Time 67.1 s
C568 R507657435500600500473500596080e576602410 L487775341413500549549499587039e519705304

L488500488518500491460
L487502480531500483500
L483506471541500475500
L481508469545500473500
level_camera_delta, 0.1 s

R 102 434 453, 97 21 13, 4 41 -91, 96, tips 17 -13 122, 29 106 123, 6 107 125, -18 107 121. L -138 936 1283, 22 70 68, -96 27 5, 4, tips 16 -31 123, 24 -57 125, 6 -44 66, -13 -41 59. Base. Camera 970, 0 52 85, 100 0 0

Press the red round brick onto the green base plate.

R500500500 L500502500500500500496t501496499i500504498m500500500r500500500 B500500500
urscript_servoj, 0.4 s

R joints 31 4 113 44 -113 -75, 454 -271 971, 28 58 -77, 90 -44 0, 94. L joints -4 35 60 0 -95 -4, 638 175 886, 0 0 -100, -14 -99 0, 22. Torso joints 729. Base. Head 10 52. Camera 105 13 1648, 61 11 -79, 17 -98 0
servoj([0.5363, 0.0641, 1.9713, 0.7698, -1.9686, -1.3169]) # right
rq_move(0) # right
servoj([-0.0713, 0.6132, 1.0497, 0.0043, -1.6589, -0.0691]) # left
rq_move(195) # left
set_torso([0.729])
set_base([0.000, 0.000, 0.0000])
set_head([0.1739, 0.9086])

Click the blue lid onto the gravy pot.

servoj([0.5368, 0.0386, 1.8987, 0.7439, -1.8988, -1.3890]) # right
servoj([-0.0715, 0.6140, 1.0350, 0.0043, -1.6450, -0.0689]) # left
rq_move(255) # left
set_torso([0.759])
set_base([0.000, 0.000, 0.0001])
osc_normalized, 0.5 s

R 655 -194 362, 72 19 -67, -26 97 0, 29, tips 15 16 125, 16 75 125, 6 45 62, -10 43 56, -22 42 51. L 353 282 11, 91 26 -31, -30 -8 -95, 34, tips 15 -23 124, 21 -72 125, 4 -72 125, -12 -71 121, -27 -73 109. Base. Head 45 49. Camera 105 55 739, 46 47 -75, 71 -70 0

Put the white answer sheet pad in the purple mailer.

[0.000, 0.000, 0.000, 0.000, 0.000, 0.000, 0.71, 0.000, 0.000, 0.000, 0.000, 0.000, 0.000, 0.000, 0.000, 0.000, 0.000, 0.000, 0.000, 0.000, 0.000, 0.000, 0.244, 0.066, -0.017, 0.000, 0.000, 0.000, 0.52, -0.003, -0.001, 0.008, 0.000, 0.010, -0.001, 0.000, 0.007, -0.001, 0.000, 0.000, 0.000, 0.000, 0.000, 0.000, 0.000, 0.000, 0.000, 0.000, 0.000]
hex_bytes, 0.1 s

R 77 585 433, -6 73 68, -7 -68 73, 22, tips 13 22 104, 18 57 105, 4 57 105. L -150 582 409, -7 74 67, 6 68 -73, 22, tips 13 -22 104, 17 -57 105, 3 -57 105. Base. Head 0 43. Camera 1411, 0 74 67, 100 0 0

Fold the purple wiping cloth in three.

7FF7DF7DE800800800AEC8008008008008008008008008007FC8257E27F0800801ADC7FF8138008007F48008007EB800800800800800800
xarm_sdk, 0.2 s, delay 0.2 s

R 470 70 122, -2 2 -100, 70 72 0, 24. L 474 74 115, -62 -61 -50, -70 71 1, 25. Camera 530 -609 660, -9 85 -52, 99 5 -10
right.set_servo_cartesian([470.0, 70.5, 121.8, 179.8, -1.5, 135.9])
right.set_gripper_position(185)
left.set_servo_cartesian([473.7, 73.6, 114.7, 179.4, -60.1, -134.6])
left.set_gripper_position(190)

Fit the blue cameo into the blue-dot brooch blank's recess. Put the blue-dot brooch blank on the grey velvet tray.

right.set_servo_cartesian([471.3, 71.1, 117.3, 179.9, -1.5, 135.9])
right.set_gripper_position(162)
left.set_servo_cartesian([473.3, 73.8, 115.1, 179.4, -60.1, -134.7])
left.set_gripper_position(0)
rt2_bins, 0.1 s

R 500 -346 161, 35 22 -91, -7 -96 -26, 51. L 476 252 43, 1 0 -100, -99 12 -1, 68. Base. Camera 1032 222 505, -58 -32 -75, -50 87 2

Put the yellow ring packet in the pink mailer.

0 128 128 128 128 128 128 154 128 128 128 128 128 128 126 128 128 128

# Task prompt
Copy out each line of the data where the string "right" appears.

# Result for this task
servoj([0.5363, 0.0641, 1.9713, 0.7698, -1.9686, -1.3169]) # right
rq_move(0) # right
servoj([0.5368, 0.0386, 1.8987, 0.7439, -1.8988, -1.3890]) # right
right.set_servo_cartesian([470.0, 70.5, 121.8, 179.8, -1.5, 135.9])
right.set_gripper_position(185)
right.set_servo_cartesian([471.3, 71.1, 117.3, 179.9, -1.5, 135.9])
right.set_gripper_position(162)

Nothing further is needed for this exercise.